DETAILED DESCRIPTION OF THE INVENTION [Object of the Invention] (Industrial Application Field) The present invention relates to a self-blade traveling lawn mower that can be self-blade driven by remote control or the like.

(Prior art) Conventional lawn mowers have an engine mounted on the mower case, and this engine rotates the cutter inside the mower case.
The most common type of mower is one in which the mower case is manually pushed and moved to mow the lawn.

(Problems to be solved by the invention) With such conventional lawn mowers, a large amount of human power is required when mowing grass grown on a large area such as a golf course.Also, lawn mowing work under the scorching summer sun requires a large amount of human power. This results in extremely heavy labor for the workers.

This invention was made in consideration of the above circumstances,
It is an object of the present invention to provide a self-blade traveling lawn mower that can run with its own blade and can suitably protect a mowing section having an engine etc. from obstacles.

(Structure of the Invention) (Means for Solving Problem
and a running section provided with wheels, and the frame of the running section is configured to cover the entire mowing section.

(Function) Therefore, according to the self-blade traveling lawn mower according to the present invention,
Since the lawn mower has a running section equipped with drive wheels, by remotely controlling this running section, the lawn mower can run using its own blade.

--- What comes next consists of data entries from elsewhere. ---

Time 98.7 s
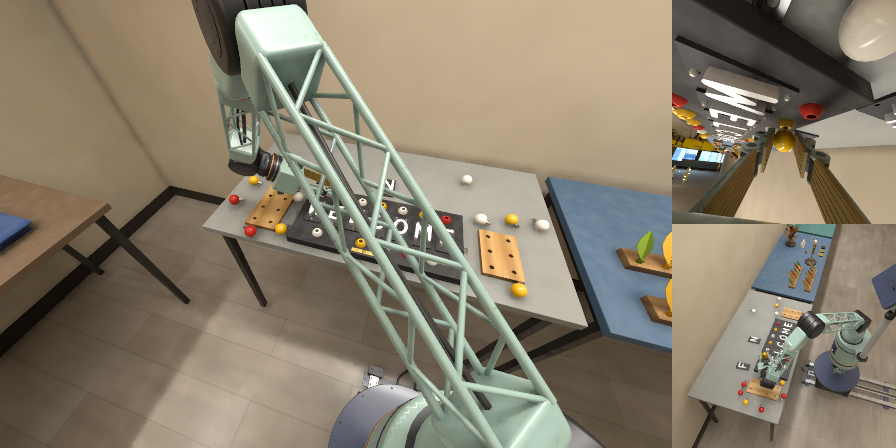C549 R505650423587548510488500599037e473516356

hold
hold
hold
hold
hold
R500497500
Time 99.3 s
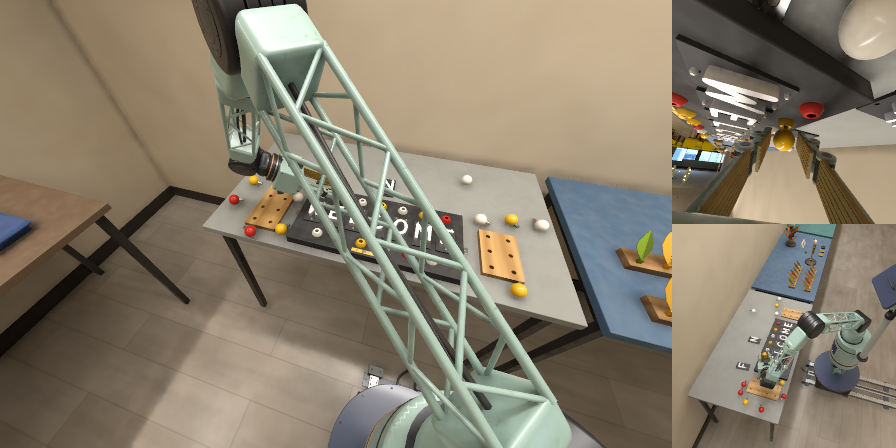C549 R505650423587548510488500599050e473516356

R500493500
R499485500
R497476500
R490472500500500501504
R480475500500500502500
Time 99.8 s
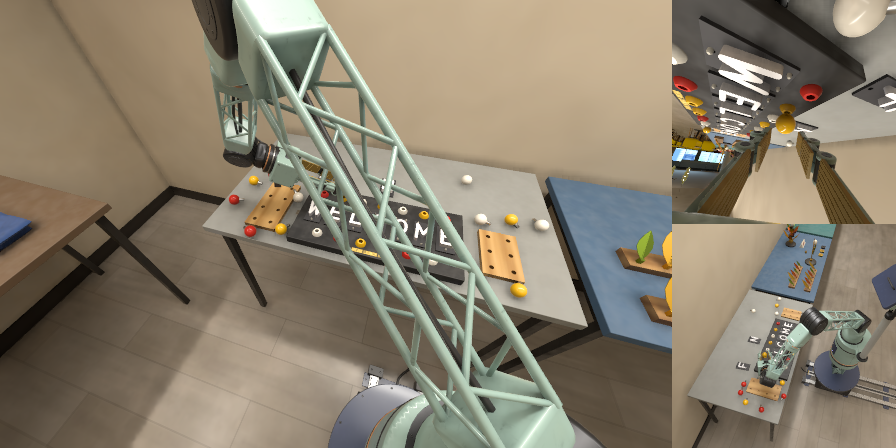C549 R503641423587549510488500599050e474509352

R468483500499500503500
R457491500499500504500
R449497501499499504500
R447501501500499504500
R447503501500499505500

Furthermore, since the lawn mowing section is entirely covered by the frame of the running section, the lawn mowing section can be suitably protected from obstacles, especially while the lawn mower is running.

(Example) Embodiments of the present invention will be described below based on the drawings.

FIG. 1 is a plan view showing an embodiment of a self-blade traveling lawn mower according to the present invention, and FIGS. 2, 3, and 4 are II of FIG.
They are sectional views taken along the -II line, the ■-■ line, and the TV-TV line, respectively.

As shown in FIGS. 1 to 4, an engine 2 is mounted on a mower case 1, and a mower cutter 3 (see FIG. 2) for cutting grass is disposed inside the mower case 1. The mower case 1, the engine 2, the mower cutter 3, and the crankshaft 4 constitute a lawn mower 5.

This lawn mowing section 5 is supported by running sections 8 each having a pair of front wheels 6 and a rear wheel 7 as a driving wheel. The running section 8 includes, in addition to the front wheels 6 and the rear wheels 7, a running section frame 9, a steering device 10, a running section W111, a suspension device 12 for suspending the lawn mower 5, and the like.

The running section frame 9 is a main frame 1 having a substantially U-shaped cross section and a cross-sectional shape in plan view as shown in FIG.
3, and a sub-frame 14 which is curved upward from the central position in the longitudinal direction of the main frame 13 (see FIGS. 3 and 4).The sub-frame 14 consists of a pair of Subframe vibe 15 is bridge 16
A subframe plate 17 is fixed to the top of the subframe vibe 15 and the bridge 16. Note that the reference number 17A in FIGS. 1 and 2 indicates a bumper that protects the front wheel 6.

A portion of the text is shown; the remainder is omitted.